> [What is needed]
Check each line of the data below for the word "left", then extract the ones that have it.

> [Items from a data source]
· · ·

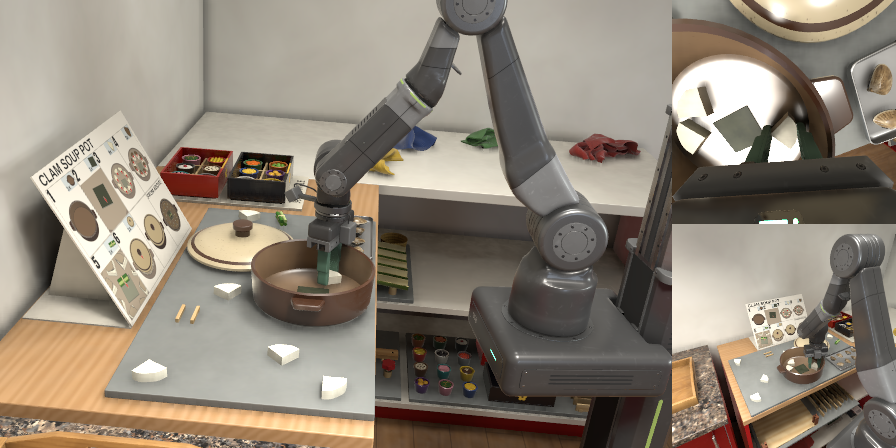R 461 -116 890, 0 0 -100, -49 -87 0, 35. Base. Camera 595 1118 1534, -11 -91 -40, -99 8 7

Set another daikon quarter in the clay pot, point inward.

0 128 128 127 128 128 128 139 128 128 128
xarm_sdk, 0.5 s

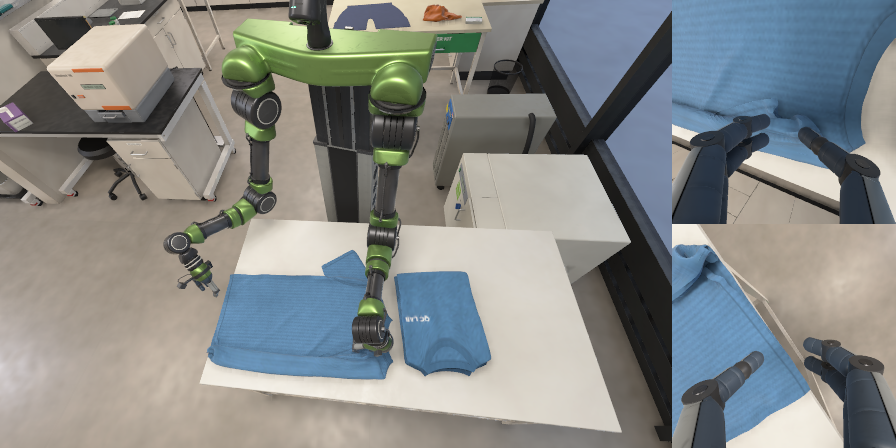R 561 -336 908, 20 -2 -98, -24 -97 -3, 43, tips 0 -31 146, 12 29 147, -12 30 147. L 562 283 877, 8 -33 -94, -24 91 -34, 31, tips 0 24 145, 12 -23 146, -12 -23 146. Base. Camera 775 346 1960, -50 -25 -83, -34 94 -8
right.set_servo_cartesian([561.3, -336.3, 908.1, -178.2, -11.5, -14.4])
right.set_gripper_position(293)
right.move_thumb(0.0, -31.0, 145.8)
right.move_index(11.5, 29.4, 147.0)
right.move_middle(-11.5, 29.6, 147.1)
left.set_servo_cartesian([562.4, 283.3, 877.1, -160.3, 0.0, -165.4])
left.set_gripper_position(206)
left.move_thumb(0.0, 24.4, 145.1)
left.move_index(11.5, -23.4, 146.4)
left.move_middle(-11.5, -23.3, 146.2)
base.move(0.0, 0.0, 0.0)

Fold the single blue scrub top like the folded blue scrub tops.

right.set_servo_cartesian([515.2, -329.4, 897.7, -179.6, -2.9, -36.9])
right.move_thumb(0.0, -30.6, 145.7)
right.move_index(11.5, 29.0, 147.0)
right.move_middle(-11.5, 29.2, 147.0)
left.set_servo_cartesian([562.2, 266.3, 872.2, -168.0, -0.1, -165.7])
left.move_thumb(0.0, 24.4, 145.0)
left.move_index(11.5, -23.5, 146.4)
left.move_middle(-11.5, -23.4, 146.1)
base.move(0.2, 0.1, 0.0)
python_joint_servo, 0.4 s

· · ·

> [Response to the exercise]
left.set_servo_cartesian([562.4, 283.3, 877.1, -160.3, 0.0, -165.4])
left.set_gripper_position(206)
left.move_thumb(0.0, 24.4, 145.1)
left.move_index(11.5, -23.4, 146.4)
left.move_middle(-11.5, -23.3, 146.2)
left.set_servo_cartesian([562.2, 266.3, 872.2, -168.0, -0.1, -165.7])
left.move_thumb(0.0, 24.4, 145.0)
left.move_index(11.5, -23.5, 146.4)
left.move_middle(-11.5, -23.4, 146.1)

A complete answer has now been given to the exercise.